In Godfather II, for example, we see young Vito Corleone hooking up with his future caporegimes Tessio, Clemenza & Tom Hagan for the first time. The first time the Godfather ever says, "I'll make him an offer he won't refuse", it falls flat. Not even DeNiro could make it work. In the first Star Trek movie, each character was reintro'd with some familiar riff from the original TV show (e.g., McCoy bitching about his atoms being scattered in the transporter). That whole shtick works much better this time around. So I give Star Trek five stars for living up to the Star Trek legacy-- that's the most important thing, right?

And three stars for the story and action on its own terms. The big star battles are very cool. See it on IMAX if you can, there's massive action and it all looks great. I can't imagine seeing Star Trek through the eyes of a non-trekkie, but I'd bet its still a lot of fun.

That's four stars! Go see it!

Below the pix is my spoiler review.

The weakest part of Star Trek is this idiot villain Nero from the 25th century. I'm not a continuity whore, but this small-minded dope could never rise to command a Romulan vessel. The Romulans are aggressors, vicious and arrogant, but they've never been petty or completely lacking in honor. This aptly named moron blames Ambassador Spock for the destruction of Romulus in a supernova and decides to go back in time to commit galactic genocide in revenge. He's not even charismatic, half the time you can't tell Nero from his Romulan officers. Non-descript! Non-Romulan!

Now to the good stuff. Star Trek hits the sweet spot with the ultra-Shatnerian re-enactment of the Kobyashi Maru 'no-win' training simulation. If you're hardcore like I am, this scene goes down like ectasy. We all know the story from The Wrath Of Khan, where Kirk lays out his command philosophy, and the death of Spock. Kobyashi Maru goes deep--I mean really deep--into Trek mythology. I'm biased, I'm a trekkie. I'd give Chris Pine an Oscar for one of the funniest, most delicious, and arguably most vital scenes ever in sc-fi.

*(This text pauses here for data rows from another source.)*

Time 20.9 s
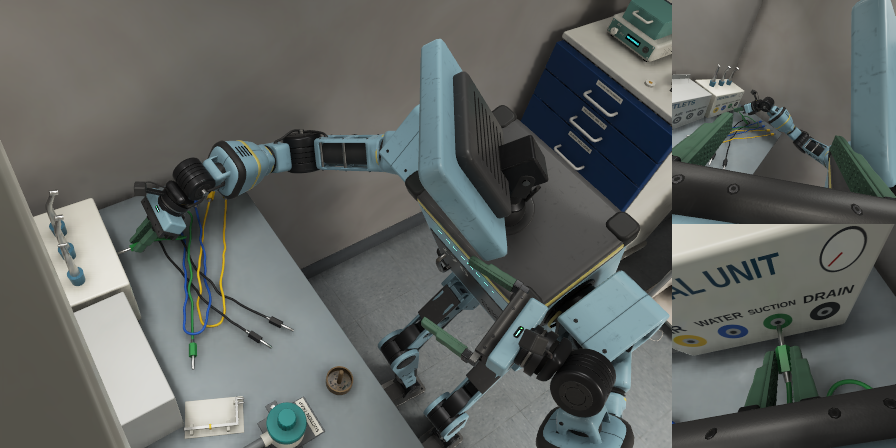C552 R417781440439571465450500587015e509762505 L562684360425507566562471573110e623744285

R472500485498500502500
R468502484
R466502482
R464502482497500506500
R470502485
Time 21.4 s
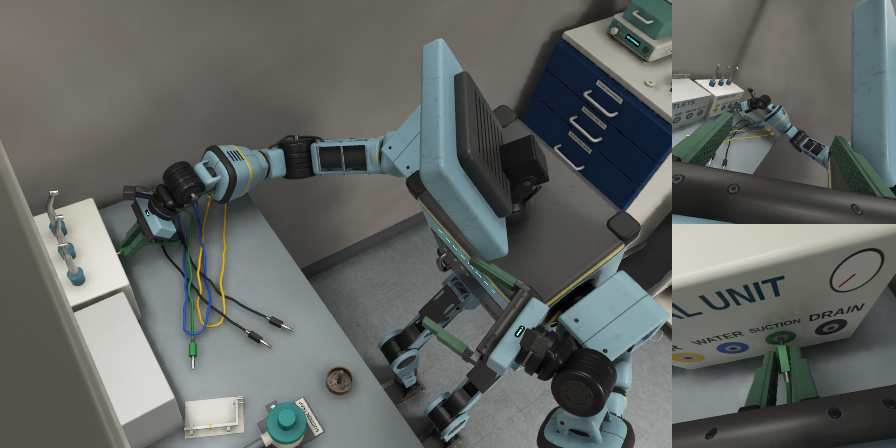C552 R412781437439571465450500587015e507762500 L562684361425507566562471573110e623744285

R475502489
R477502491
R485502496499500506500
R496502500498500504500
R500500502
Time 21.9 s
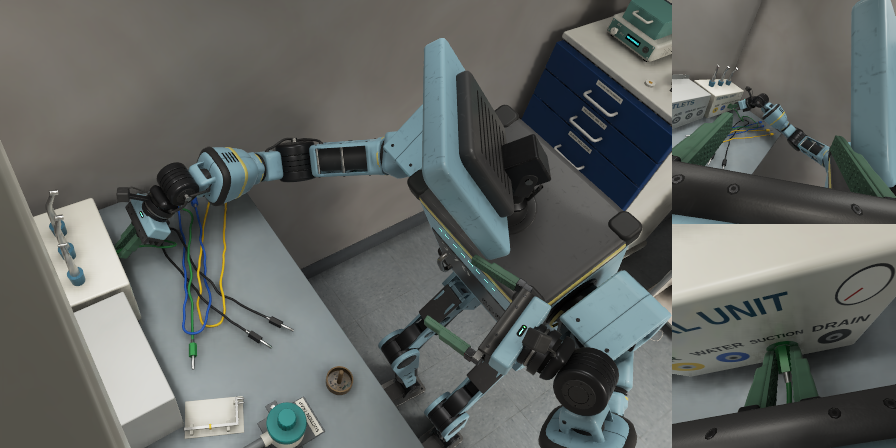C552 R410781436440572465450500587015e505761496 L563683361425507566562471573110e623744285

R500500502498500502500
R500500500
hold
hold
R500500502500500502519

Captain Kirk and Mr. Spock. It doesn't get any deeper in our pop culture than this--is there a deeper, more illuminating bond? There's a little continuity glitch: we never knew before that Mr. Spock programmed the Kobyashi simulation at Starfleet Academy. In Khan, Spock says he never took the training test, and seems only remotely familiar with it. That's okay. The writers tweak continuity to give us one helluva philosophical smackdown between Kirk and Spock over the deep meaning of Kobyashi Maru.

The idea here is Spock and Kirk butt heads as Academy pups but learn to respect each other. Eh. I always thought they were a match made in heaven, Spock at complete peace following Kirk's lead. In the original TV series, Spock's command abilities were suspect. In The Tholian Web, Spock in command needs help from Mr. Scott because he doesn't want to use the phasers. In All Our Yesterdays, Spock feebly submits to some twit ambassador citing Starfleet regulations. And in The Galileo 7, Spock's shuttle crew comes close to mutiny.

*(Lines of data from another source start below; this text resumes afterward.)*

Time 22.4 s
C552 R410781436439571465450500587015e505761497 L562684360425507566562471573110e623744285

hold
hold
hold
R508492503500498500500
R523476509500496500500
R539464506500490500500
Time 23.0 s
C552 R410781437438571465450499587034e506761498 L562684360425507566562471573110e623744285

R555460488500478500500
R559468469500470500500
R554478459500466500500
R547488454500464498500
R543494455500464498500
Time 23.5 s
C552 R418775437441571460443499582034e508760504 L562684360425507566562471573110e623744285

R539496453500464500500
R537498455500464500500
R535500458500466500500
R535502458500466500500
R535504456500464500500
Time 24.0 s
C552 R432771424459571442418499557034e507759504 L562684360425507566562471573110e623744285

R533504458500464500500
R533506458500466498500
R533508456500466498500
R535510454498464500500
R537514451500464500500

In this film, Spock does predictably poorly in command. It's not likely Captain Pike would leave young Spock in charge during a major crisis. But it does lead to another dramatic smackdown when Kirk has to wrest command away from Spock. So I guess a little glitch is worth it.

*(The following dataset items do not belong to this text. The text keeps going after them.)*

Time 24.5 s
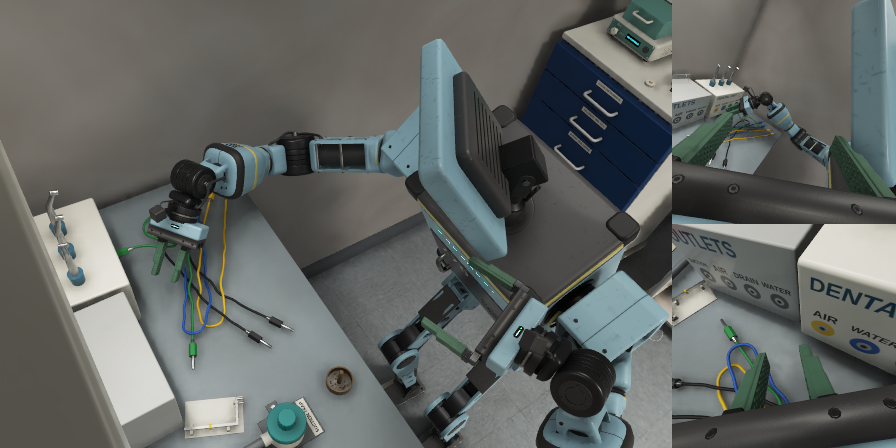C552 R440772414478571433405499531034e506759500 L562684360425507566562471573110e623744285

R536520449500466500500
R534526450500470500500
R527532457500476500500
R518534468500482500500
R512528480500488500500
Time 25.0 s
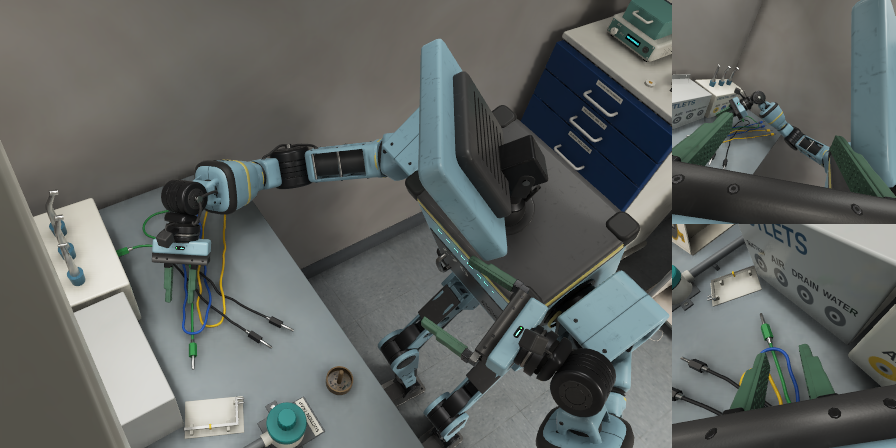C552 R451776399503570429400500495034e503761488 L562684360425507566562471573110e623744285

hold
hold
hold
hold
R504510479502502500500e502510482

Actually, I don't think the writers did 'Captain' Spock justice. Spock's command shortcomings mainly had to do with his moral discomfort with killing and his difficulty relating to his illogical human officers. But Spock never lacked for boldness. This is the same Vulcan who came up with the crazy idea to 'go back in time, find humpback whales, bring them forward in time, drop them off, and hope they tell the alien probe what to do with itself.' Spock would never go, 'hey, our number one wimp priority is to re-establish communication with Starfleet' while this nut Nero is targeting Earth with Red Matter. So that's one bit of the story that could have been truer.

The Spock-Uhura as lovers thing, whoa! Double-whoa! Only a real dope would complain about continuity here. I say go for it. Get some, Mr. Spock.